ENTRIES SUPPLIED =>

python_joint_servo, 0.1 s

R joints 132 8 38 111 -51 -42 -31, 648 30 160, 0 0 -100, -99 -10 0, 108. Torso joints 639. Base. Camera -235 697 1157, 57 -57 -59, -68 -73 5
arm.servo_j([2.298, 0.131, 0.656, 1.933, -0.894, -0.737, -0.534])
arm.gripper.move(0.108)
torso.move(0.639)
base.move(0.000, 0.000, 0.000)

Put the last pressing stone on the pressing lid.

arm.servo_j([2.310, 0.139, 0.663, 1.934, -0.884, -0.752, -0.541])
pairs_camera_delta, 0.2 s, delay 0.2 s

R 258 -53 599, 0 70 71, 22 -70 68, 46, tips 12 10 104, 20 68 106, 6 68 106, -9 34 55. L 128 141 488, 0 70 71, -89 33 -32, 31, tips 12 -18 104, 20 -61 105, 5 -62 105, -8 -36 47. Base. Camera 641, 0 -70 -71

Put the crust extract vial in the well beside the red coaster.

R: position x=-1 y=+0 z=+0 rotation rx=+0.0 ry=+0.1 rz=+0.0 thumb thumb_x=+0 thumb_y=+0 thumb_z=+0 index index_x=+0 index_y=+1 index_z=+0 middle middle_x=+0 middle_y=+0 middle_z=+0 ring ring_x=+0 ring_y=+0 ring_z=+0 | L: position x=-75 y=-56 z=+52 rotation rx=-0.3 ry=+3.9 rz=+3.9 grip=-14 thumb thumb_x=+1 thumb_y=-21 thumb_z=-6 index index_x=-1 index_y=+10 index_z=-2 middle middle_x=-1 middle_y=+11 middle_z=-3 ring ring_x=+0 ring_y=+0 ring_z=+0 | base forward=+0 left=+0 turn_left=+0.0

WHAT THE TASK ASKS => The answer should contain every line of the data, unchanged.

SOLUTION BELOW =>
python_joint_servo, 0.1 s

R joints 132 8 38 111 -51 -42 -31, 648 30 160, 0 0 -100, -99 -10 0, 108. Torso joints 639. Base. Camera -235 697 1157, 57 -57 -59, -68 -73 5
arm.servo_j([2.298, 0.131, 0.656, 1.933, -0.894, -0.737, -0.534])
arm.gripper.move(0.108)
torso.move(0.639)
base.move(0.000, 0.000, 0.000)

Put the last pressing stone on the pressing lid.

arm.servo_j([2.310, 0.139, 0.663, 1.934, -0.884, -0.752, -0.541])
pairs_camera_delta, 0.2 s, delay 0.2 s

R 258 -53 599, 0 70 71, 22 -70 68, 46, tips 12 10 104, 20 68 106, 6 68 106, -9 34 55. L 128 141 488, 0 70 71, -89 33 -32, 31, tips 12 -18 104, 20 -61 105, 5 -62 105, -8 -36 47. Base. Camera 641, 0 -70 -71

Put the crust extract vial in the well beside the red coaster.

R: position x=-1 y=+0 z=+0 rotation rx=+0.0 ry=+0.1 rz=+0.0 thumb thumb_x=+0 thumb_y=+0 thumb_z=+0 index index_x=+0 index_y=+1 index_z=+0 middle middle_x=+0 middle_y=+0 middle_z=+0 ring ring_x=+0 ring_y=+0 ring_z=+0 | L: position x=-75 y=-56 z=+52 rotation rx=-0.3 ry=+3.9 rz=+3.9 grip=-14 thumb thumb_x=+1 thumb_y=-21 thumb_z=-6 index index_x=-1 index_y=+10 index_z=-2 middle middle_x=-1 middle_y=+11 middle_z=-3 ring ring_x=+0 ring_y=+0 ring_z=+0 | base forward=+0 left=+0 turn_left=+0.0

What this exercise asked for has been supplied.